Dans un pays comme le nôtre, la perception de l’autre, à partir de particularités ethniques, est à proprement parler, scientifiquement parlant, une incongruité, un cas surprenant de conduite suicidaire, sur un chemin semé d’alibis, et de conduites évasives. Mais les dégâts, sur le regardant et sur le regardé, sur le locuteur, les interlocuteurs, sur la ou les victimes, sont, eux, bien réels. On comprendra, après ces cinquante années de violences quasi-continues, la profonde préoccupation causée par une obstination à répéter des slogans racistes qui servirent de fondement à la société esclavagiste. Serions-nous toujours en 1840 ? Sommes-nous condamnés à moudre un grain, déchet d’une période archaïque ? Les signes de cette obstination aveugle se répètent devant nous, cachant une maladive xénophobie sous le voile d’une bataille contre la globalisation et une soi-disant politique néolibérale.

Car, de deux choses l’une : ou bien on accepte le débat démocratique, puisqu’il faut vivre ensemble, on accepte une société démocratique comme théorème de départ, ou bien on s’enfile aveuglément dans un corridor de violence, vers un suicide collectif. Le pire est que ce sont des jeunes que l’on envoie dans une manifestation des « ennemis du peuple » faire leur noviciat de conduite talibanesque avec des petits bouts de papier où sont imprimés les slogans à marteler.
Un sociologue, professeur universitaire, militant de gauche connu et bien au courant des problèmes de la Caraïbe pluraliste, opine que les incidents à la faculté de Médecine viennent d’un complot pour revenir à « la situation d’avant 1946 » (sic). Un autre professeur universitaire a diffusé, après la violence exercée contre le local de Fokal à l’avenue Christophe, un texte vitriolique pour justifier, si l’on comprend bien, les jets de pierre, les vitres brisées et les insultes. À Montréal, une auteure, Alexandra Philotecte, le 7 juin dernier, a refusé le prix que devait lui remettre l’organisation « Complexe Christina » « lorsqu’un des membres lui a demandé au moment de la réception si elle était bien haïtienne et si ses parents étaient ‘pure laine’ »(sic). Écrans Noirs, une organisation de Yaoundé, capitale du Cameroun, a répondu pour nous, décernant un premier prix au film de Arnold Antonin, « Jacques Roumain : La passion d’un pays. » Voici une leçon qui nous vient de loin.

Par contre, ici, chez nous, le négativisme et les agressions de tout genre continuent à creuser la division. Ce sont là manifestations d’un délire politique que l’on croyait surmontée. Il ne faut pas sous-estimer le retour au même qui caractérise la démarche circulaire de certains prophètes. Ils annoncent le futur en remuant le remugle d’un passé colonial et s’imaginent, sans problème aucun, dans la peau et les défroques de héros réincarnés. Bouclés dans le passé et l’imaginaire, nous semblons avoir perdu pour le moment les clés du futur, donc du présent, les chemins de notre propre globalité.
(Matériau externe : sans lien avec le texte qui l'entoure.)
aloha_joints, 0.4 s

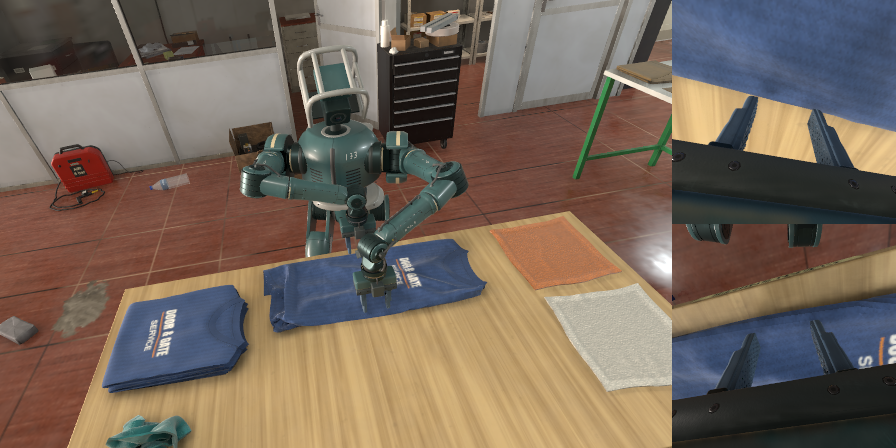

Pourtant, tout près de nous, dans la rue et hors de rue, dedans et dehors, en haut et en bas, des initiatives sont prises, des plans sont élaborés, des projets s’initient, des hommes et des femmes de tout âge et de toute condition s’interrogent et parlent. Au milieu du tumulte des phraseurs, nous percevons ces signaux positifs. Ils semblent permettre d’augurer un réveil général d’une nation au moment où le monde entier revit, ces jours-ci, avec quel étonnement, la marche sur la lune de l’homme prométhéen.